September 29, 2021
A gross misappropriation of our finest natural resource
Creativity is, at its simplest level, the act of turning nothing into something.
It’s this highly human phenomenon whereby a new and valuable idea is brought to form through a person’s imagination.
What a beautiful endowment we’ve been given as a species. It’s about as close to divinity as human beings can get.
Unfortunately, sometimes this process gets inverted. Because while it’s natural for our species to turn nothing into something, the converse can just as easily be true.
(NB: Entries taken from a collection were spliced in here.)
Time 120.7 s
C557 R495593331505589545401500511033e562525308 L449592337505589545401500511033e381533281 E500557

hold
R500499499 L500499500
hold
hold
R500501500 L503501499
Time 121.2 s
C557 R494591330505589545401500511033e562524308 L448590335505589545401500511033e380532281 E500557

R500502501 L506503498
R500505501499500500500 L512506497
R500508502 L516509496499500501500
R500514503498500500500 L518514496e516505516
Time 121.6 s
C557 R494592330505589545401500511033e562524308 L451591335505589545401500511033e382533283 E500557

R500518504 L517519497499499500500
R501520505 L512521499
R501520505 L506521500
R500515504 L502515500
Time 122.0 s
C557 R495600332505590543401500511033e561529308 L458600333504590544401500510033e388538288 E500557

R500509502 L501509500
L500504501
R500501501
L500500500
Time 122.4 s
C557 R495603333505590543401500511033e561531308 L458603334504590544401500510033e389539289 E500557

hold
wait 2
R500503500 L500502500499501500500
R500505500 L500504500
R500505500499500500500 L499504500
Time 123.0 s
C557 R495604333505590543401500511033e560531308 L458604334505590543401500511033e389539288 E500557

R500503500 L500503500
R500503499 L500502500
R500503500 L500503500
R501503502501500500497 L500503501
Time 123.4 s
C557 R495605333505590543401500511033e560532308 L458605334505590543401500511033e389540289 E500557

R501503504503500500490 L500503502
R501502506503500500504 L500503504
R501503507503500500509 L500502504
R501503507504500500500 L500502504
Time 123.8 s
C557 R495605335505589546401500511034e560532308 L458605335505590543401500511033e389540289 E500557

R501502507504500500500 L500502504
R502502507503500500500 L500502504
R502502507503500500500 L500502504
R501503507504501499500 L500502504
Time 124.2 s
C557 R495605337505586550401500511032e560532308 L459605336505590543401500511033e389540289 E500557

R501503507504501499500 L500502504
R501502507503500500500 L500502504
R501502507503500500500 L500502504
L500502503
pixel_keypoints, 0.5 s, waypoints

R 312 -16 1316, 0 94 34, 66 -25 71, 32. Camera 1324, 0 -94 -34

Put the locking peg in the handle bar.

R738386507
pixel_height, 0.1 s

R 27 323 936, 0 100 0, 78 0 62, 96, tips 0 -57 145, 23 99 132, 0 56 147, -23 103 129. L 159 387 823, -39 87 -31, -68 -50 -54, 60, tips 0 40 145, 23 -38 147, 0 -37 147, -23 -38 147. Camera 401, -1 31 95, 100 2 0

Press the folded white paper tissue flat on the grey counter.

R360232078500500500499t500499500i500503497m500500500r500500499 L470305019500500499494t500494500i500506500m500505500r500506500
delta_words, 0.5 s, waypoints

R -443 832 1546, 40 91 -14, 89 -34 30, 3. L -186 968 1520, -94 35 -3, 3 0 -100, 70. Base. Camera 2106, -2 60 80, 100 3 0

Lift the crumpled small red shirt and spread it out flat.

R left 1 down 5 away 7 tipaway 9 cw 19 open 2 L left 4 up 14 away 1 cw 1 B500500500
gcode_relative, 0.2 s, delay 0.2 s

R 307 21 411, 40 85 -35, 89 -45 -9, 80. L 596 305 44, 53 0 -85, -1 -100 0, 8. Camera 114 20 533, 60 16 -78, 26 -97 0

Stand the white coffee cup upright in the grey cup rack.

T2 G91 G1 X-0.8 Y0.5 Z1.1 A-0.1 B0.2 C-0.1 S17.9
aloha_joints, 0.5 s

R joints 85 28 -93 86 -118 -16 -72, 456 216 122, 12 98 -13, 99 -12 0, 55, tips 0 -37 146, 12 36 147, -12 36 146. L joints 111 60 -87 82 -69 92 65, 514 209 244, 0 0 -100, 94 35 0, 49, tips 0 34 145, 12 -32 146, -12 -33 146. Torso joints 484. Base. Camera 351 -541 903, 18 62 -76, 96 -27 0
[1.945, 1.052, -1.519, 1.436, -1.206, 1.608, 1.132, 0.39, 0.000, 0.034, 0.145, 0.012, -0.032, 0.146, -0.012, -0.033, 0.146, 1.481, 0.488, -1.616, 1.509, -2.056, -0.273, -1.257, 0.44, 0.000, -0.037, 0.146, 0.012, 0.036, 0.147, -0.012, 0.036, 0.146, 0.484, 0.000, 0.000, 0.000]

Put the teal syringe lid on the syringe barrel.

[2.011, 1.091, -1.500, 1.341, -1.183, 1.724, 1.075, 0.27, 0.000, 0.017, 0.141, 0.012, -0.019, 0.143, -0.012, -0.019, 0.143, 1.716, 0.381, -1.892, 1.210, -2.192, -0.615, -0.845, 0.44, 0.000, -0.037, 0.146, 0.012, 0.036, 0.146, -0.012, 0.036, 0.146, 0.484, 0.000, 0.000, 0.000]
Some individuals who have a persistent negative evaluation of life have mastered the art of turning something into nothing.
Perhaps you’ve met someone like this. They downplay and reject almost every experience, blinding themselves to things that are real. They stick a pin in every word and consciously drain life of its power to affect them. Even in the face of joy and meaning and mystery and magic, they choose to let life’s meaninglessness swallow them whole. In short, they turned something into nothing.
Creativity has inverted. By habitually labeling everything as nothing, that’s precisely what they experience.
Why do people act this way? It’s hard to tell.
Maybe it’s some kind of defense mechanism against the perceived perils of happiness. Maybe they’re sabotaging themselves in order to return to their more comfortable and familiar state of misery. Maybe they don’t believe they’re worthy of joy and meaning in the first place. Maybe their traumatic past has conditioned them to mistrust any experience.
Point is, they’re not building anything up, only breaking things down. They only use their powers to stop things, not to create. And that’s no way to live. It’s a shit response to life. It’s an insult to humanity.
And from the economic perspective, it’s also gross misappropriation of our finest natural resource, which is the ability to make something out of nothing. Makes me sick to my stomach.
And admittedly, there have been a few periods in my life where this kind of cynicism appealed to me. After ending a toxic four year relationship in my twenties, my cynicism skyrocketed for a good six months. Swore off intimacy like it was a plague of locusts. Who among us wouldn’t have responded to heartbreak in that way?
Another time in my early thirties, the association for which I was a longtime board member was having its worst membership numbers in a decade. That made me never want to volunteer for a leadership role ever again.
You would have felt the same way. Because none of us are immune to the seductive forces of creativity’s shadow.
But no matter how relentlessly life tries to beat the softness out of us, we can’t allow that to be the end of our story. We can’t allow our hearts to become calcified. Otherwise we’ll become black holes who keep turning something into nothing. Further robbing ourselves of the fulfillment we are worthy of.
Anything less is gross misappropriation of our finest natural resource.
Are you someone who builds things up, or breaks them down?